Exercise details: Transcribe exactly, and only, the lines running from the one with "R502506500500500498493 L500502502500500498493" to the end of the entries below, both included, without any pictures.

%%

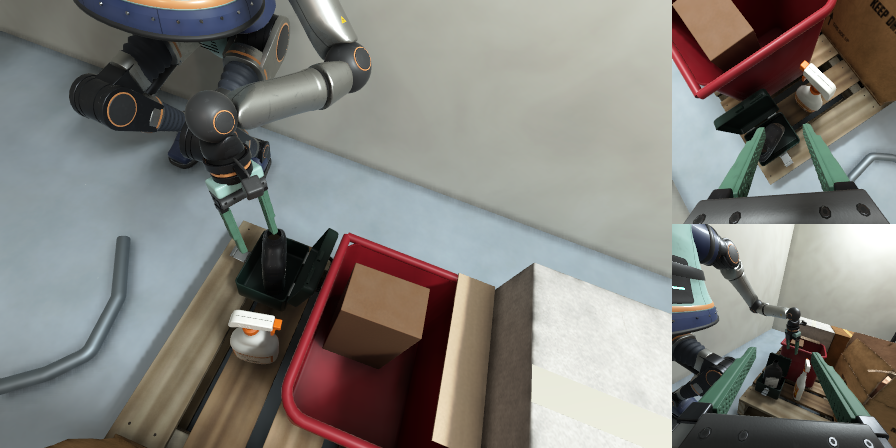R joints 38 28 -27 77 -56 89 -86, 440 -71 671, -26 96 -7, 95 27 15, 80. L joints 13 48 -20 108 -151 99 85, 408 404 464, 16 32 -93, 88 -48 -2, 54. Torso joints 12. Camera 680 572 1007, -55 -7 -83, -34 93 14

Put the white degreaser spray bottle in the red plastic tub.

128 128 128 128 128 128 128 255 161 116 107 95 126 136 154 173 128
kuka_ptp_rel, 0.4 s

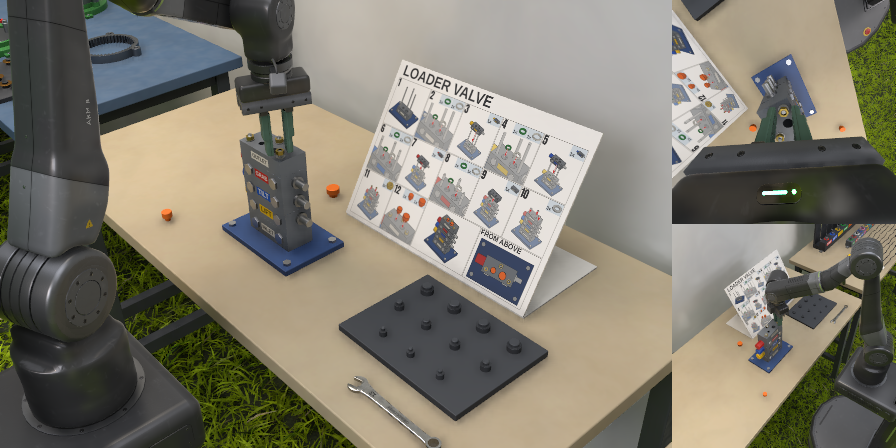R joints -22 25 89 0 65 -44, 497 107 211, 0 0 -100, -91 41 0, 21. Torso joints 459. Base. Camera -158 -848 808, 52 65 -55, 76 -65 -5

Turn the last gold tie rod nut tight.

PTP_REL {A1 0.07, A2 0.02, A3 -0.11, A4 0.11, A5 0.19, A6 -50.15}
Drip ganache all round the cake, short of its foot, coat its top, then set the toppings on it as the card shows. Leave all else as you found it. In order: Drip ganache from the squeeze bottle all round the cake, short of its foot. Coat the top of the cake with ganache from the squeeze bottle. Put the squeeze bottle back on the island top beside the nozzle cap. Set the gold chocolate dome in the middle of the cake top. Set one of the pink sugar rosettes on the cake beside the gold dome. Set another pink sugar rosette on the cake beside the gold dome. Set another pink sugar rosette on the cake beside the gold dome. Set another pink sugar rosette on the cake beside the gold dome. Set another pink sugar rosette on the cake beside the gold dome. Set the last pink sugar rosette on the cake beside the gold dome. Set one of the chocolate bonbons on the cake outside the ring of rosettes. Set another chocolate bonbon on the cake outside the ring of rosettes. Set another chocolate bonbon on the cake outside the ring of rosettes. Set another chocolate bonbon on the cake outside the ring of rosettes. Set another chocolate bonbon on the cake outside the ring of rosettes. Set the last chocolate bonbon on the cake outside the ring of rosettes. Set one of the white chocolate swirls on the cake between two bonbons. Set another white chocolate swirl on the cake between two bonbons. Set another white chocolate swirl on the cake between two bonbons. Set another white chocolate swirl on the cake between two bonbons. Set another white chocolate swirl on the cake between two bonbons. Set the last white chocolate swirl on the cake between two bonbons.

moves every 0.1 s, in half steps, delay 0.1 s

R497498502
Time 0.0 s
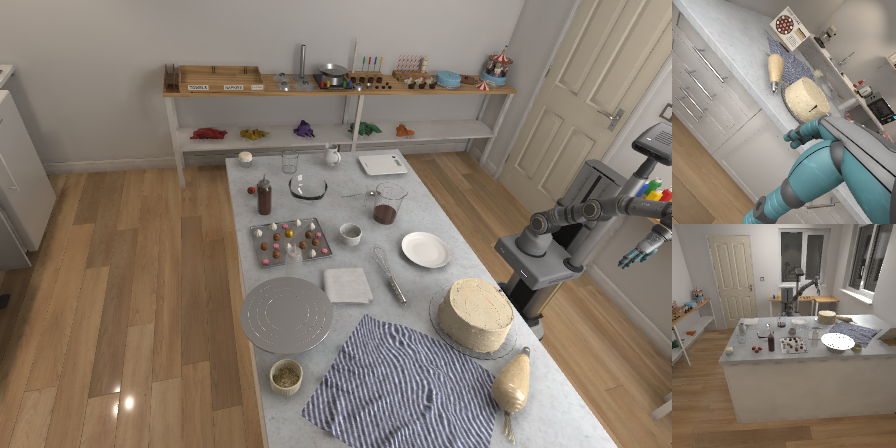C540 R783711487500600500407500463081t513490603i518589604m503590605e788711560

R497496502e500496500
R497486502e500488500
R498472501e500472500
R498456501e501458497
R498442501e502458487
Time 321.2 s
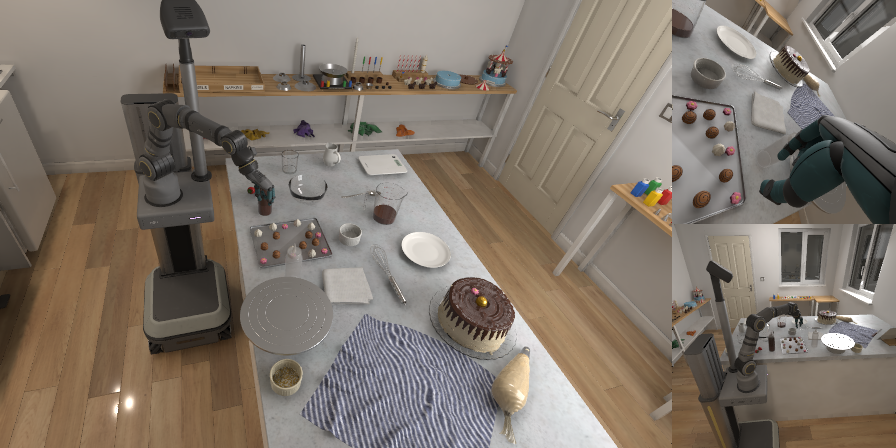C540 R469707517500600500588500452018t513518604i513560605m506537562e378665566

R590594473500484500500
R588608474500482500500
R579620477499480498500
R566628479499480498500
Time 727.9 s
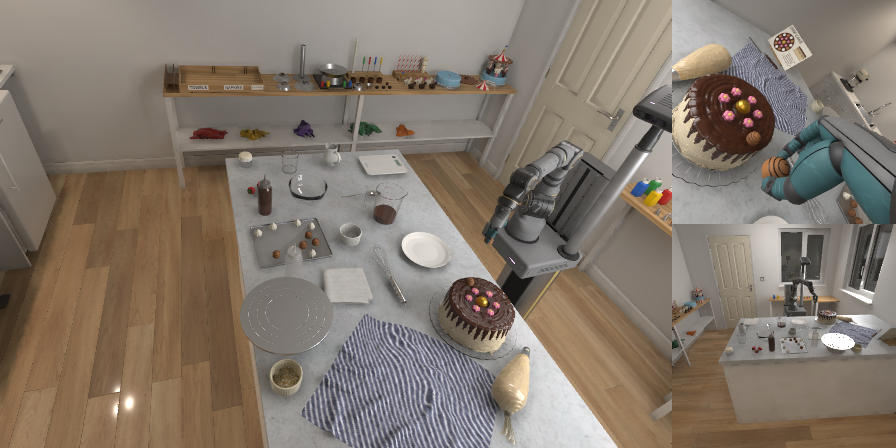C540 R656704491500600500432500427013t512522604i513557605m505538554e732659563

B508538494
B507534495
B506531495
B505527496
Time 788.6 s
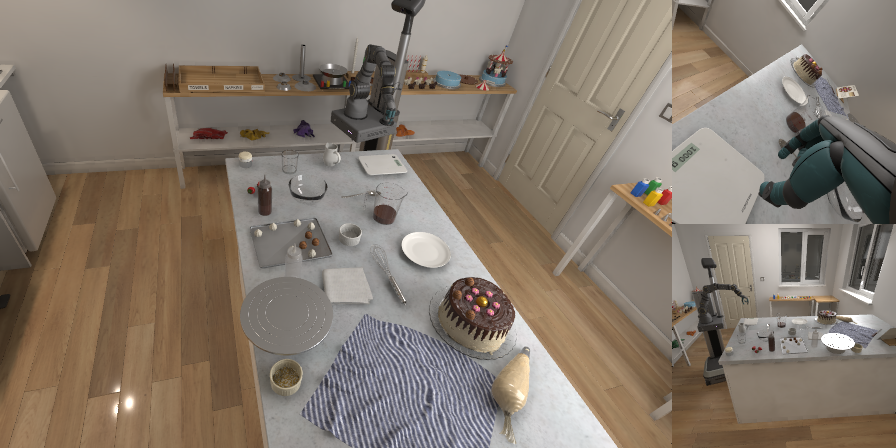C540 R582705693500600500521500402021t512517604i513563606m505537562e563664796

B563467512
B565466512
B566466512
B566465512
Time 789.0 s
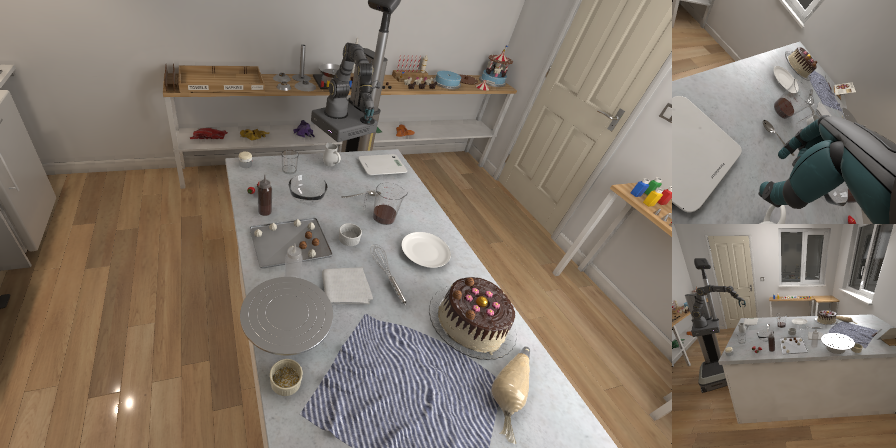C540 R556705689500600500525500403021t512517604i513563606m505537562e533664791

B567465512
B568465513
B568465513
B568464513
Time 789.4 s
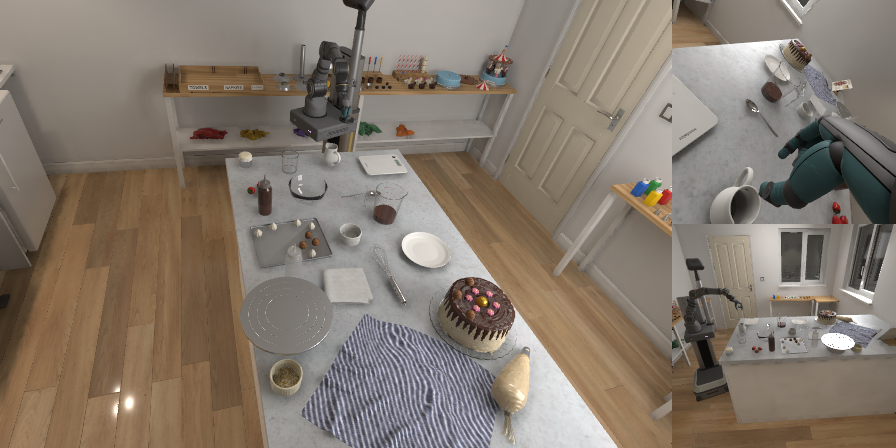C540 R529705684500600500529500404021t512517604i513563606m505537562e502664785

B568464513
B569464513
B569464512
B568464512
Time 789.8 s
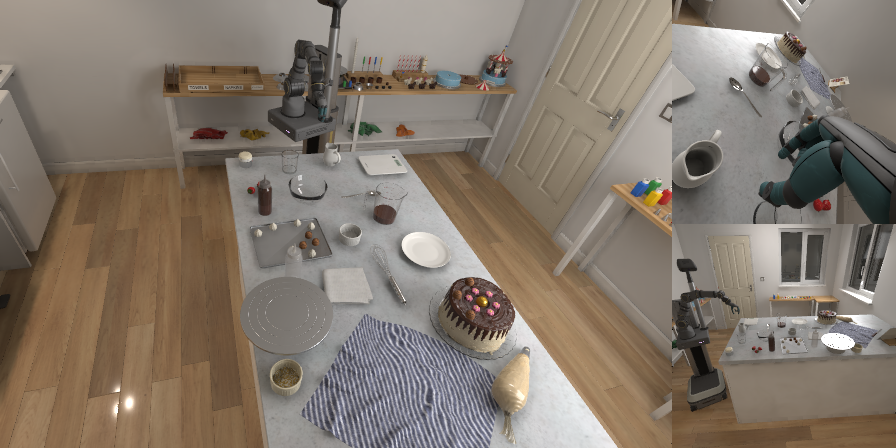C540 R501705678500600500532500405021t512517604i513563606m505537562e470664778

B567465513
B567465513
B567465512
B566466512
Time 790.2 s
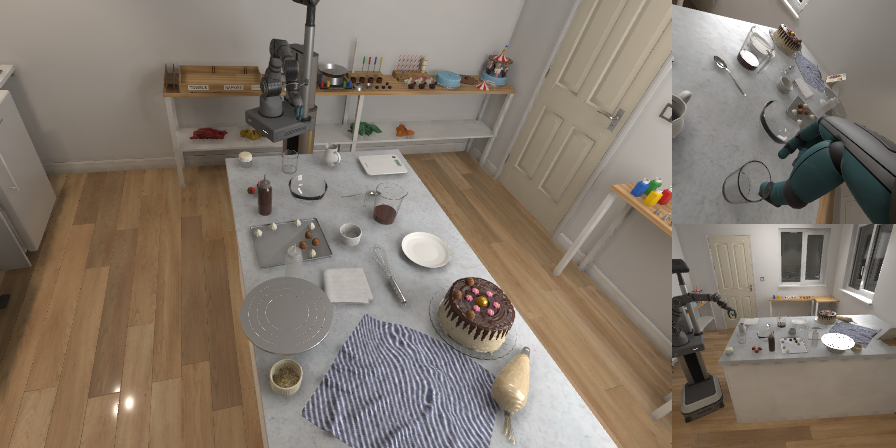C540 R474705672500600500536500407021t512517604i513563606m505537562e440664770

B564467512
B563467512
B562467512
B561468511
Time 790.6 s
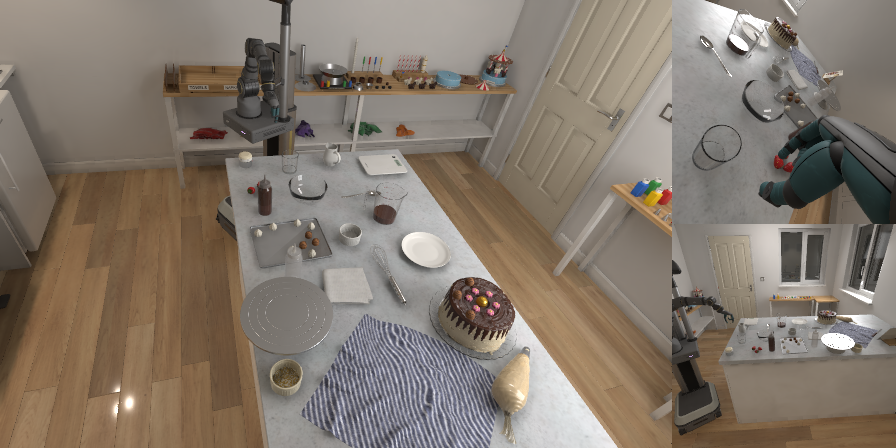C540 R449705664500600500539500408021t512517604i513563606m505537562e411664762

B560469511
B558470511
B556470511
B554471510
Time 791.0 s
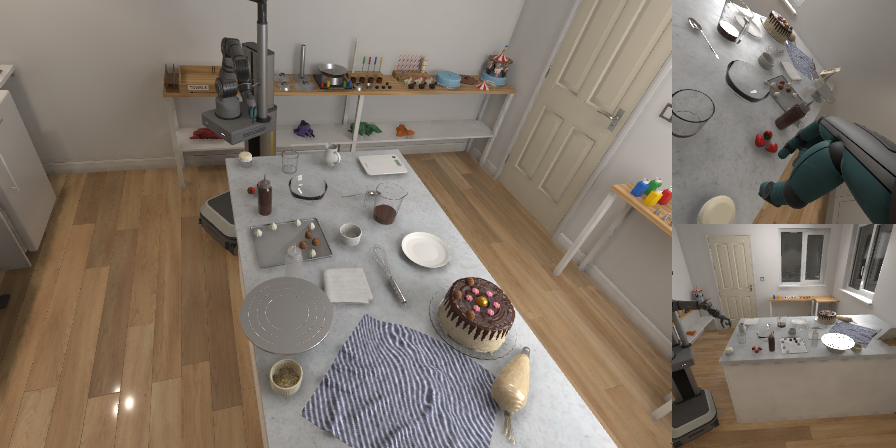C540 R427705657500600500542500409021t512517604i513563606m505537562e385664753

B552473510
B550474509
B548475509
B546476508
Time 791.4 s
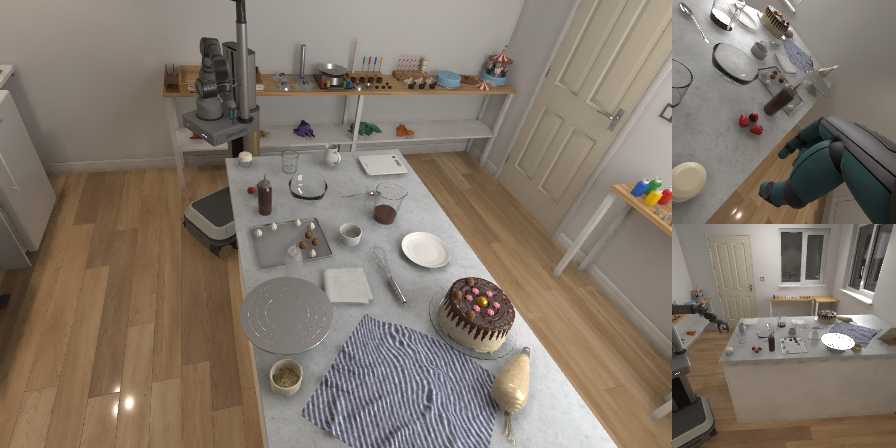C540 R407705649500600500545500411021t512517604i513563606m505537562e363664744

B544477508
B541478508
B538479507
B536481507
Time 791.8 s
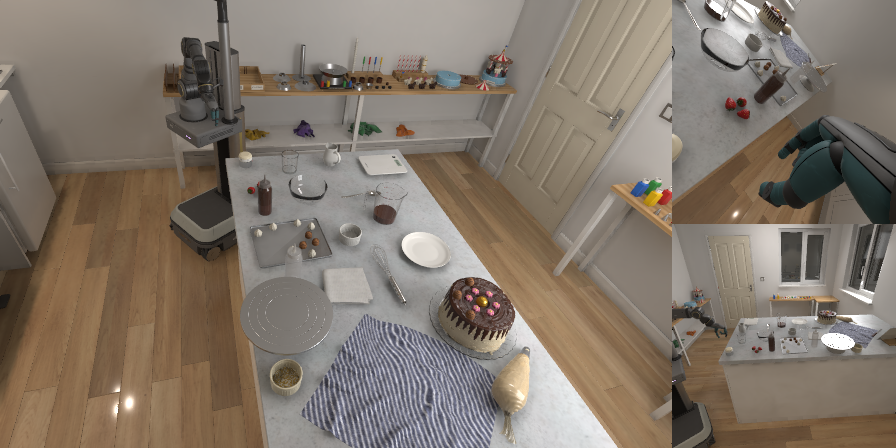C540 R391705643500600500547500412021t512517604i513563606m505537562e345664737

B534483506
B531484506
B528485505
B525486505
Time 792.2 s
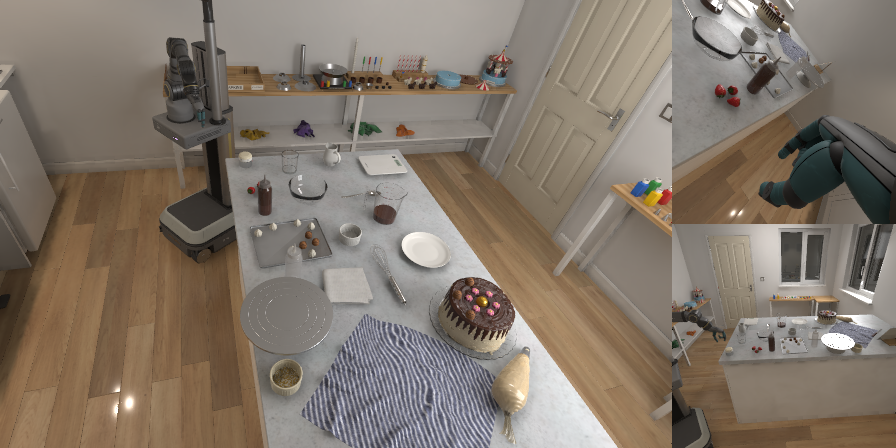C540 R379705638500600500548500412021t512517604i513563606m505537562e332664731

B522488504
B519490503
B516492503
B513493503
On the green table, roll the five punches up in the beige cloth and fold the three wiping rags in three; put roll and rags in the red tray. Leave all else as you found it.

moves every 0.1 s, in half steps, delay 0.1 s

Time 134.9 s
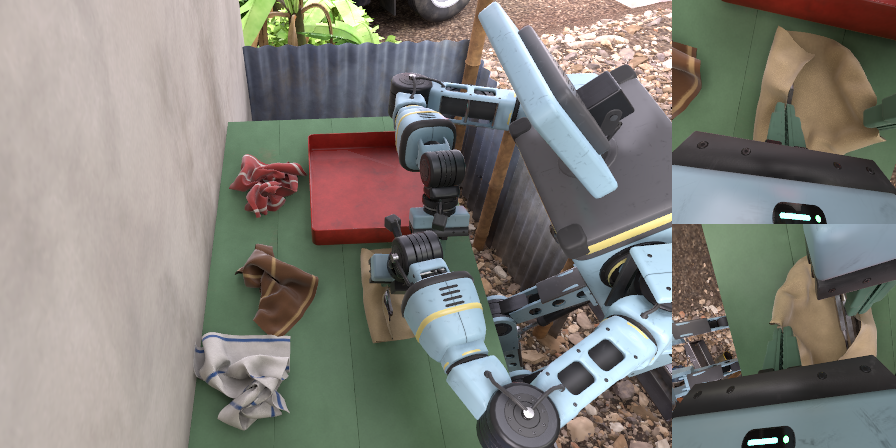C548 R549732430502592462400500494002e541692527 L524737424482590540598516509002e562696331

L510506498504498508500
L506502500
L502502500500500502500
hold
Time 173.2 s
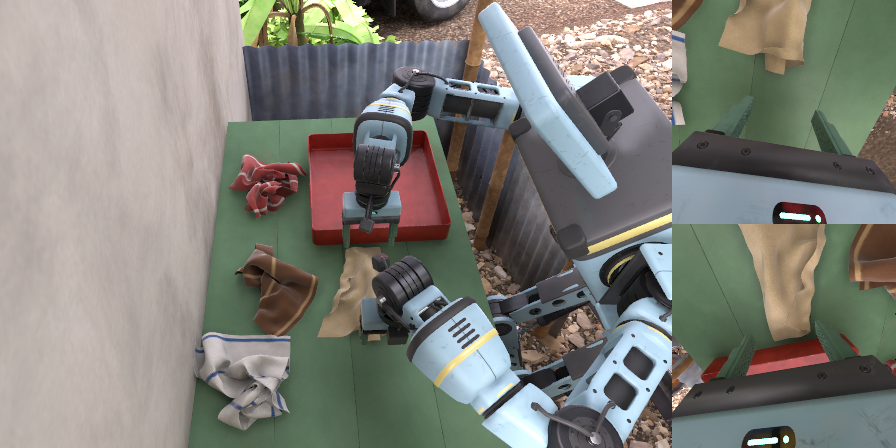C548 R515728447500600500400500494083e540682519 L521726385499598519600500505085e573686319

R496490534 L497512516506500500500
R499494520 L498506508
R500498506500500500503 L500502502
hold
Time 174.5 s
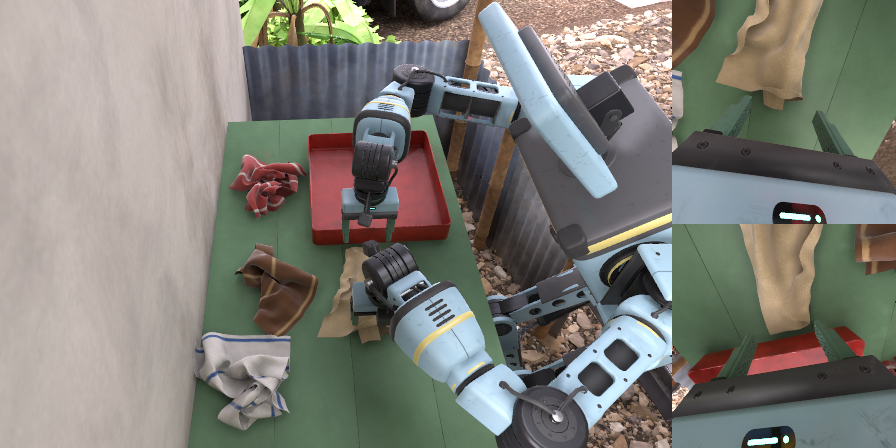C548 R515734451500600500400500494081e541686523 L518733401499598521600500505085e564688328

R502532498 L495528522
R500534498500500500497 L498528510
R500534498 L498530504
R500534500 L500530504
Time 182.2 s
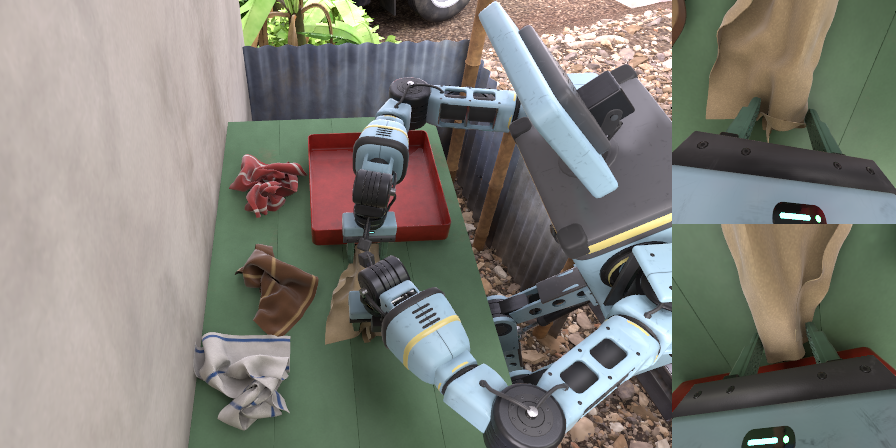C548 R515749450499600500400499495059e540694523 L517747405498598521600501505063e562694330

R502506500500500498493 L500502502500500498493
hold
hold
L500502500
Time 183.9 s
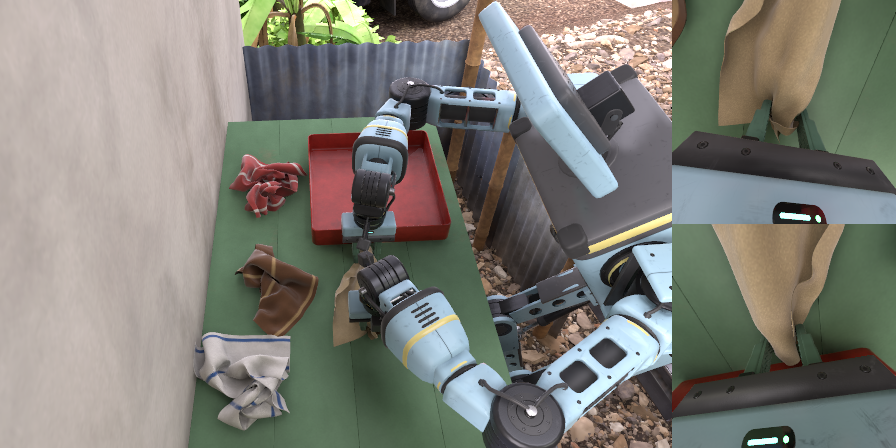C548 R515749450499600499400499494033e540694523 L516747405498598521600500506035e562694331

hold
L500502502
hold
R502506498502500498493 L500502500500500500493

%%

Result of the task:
R502506500500500498493 L500502502500500498493
hold
hold
L500502500
Time 183.9 s
C548 R515749450499600499400499494033e540694523 L516747405498598521600500506035e562694331

hold
L500502502
hold
R502506498502500498493 L500502500500500500493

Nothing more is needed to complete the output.